Wider political context and adjacent news items
The address came amid polling that suggests Americans are souring on his second-term agenda ahead of November midterms; broader polling figures showed 68 percent of Americans saying the president has not paid attention to the country's most important problems, up from 52 percent the year before, and 57 percent disapproved of his handling of the economy. The president sought to bolster his message by spotlighting recent symbolic victories, at one point bringing the US men's hockey team that had just won gold at the Winter Olympics into the gallery. The victorious team visited the White House on Tuesday, though several notable absences were reported.

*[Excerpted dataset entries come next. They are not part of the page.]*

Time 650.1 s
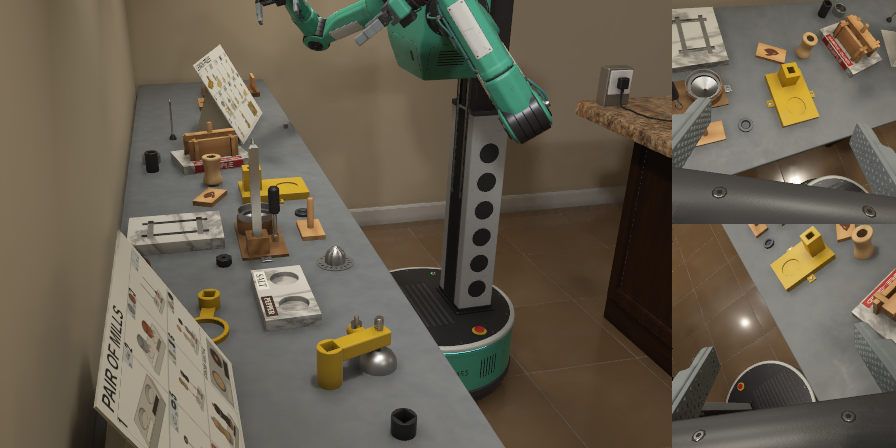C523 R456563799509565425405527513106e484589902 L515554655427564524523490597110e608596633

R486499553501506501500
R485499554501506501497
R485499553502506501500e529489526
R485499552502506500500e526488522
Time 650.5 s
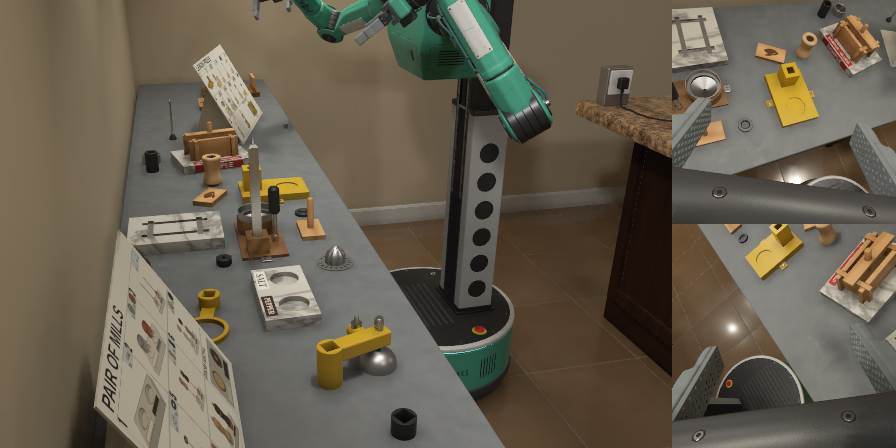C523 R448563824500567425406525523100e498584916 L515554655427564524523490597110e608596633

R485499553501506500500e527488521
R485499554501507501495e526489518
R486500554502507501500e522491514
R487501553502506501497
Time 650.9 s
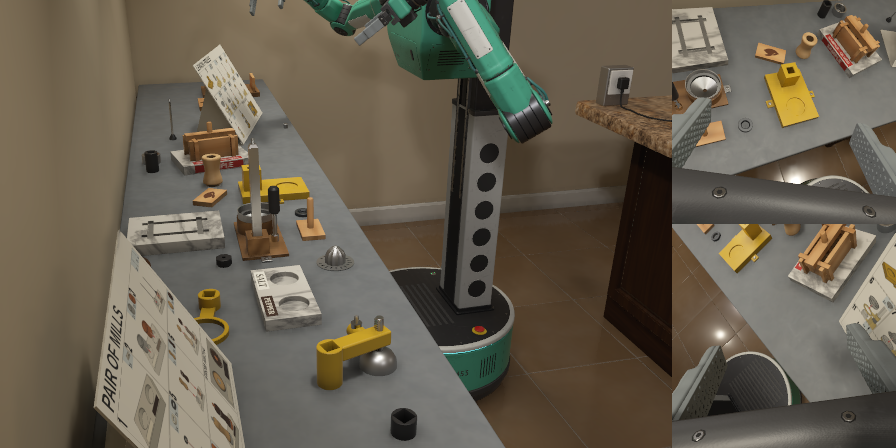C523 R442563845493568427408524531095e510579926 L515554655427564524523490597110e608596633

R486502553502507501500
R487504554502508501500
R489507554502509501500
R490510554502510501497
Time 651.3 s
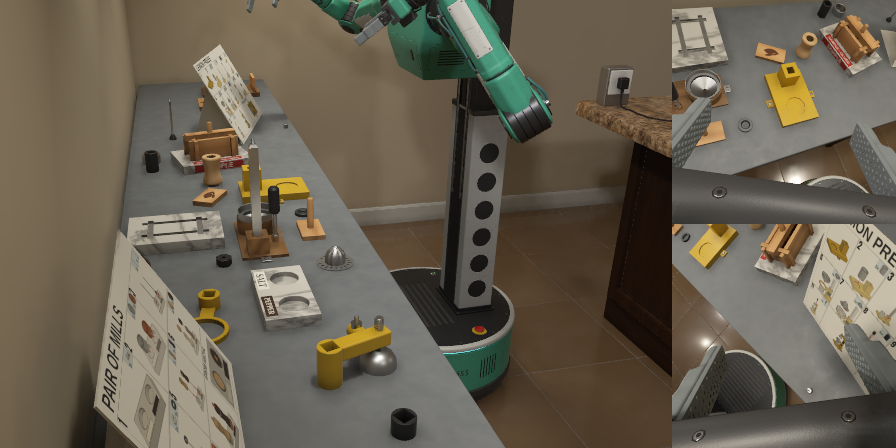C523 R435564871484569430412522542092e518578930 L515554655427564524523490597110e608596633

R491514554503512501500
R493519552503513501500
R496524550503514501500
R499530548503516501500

Outside Capitol Hill, other developments intersected with the night: Marco Rubio delivered a rare briefing to top lawmakers on Iran from the White House as Washington deploys its largest force of aircraft and warships to the Middle East since the 2003 buildup to the Iraq war. US military leaders including the defense secretary Pete Hegseth met with executives from Anthropic to resolve a dispute over what the government can do with the company’s AI model; Hegseth gave Anthropic CEO Dario Amodei until the end of the day Friday to accept departmental terms or face penalties. The justice department sued a major university, alleging a hostile work environment for Jewish and Israeli faculty and staff after protests about the war on Gaza. A congressman refused calls to resign amid a furore over allegations of an affair with a staffer who later died by suicide. Senate Democrats opened an investigation into whether a federal communications regulator and a major network parent company prevented a late-night interview with a Texas Democratic candidate from broadcasting. Cancellations and delays of new US datacenters have increased as the AI boom runs into supply chain snags, energy shortages and tariff-induced restraints. Separately, Savannah Guthrie's family offered up to $1m for information leading to the return of her 84-year-old mother, Nanc.
Outlook: what the address aimed to achieve and what remains unsettled
Commentators and allies framed the speech as an opportunity for the president to turn things around, but assessments differed on whether that is realistic. When the president last addressed Congress in March 2025 he was described as triumphant after storming back into the White House following two assassination attempts and moving through an intensely productive first 100 days. Advisers urged him to stay on message by stressing job growth, cooler inflation and market markers such as the Dow hitting 50, 000; whether that approach will blunt public concern about affordability and other controversies is unclear in the provided context. The address was edited for circulation by Caitlin Wilson and Oliver O'Connell.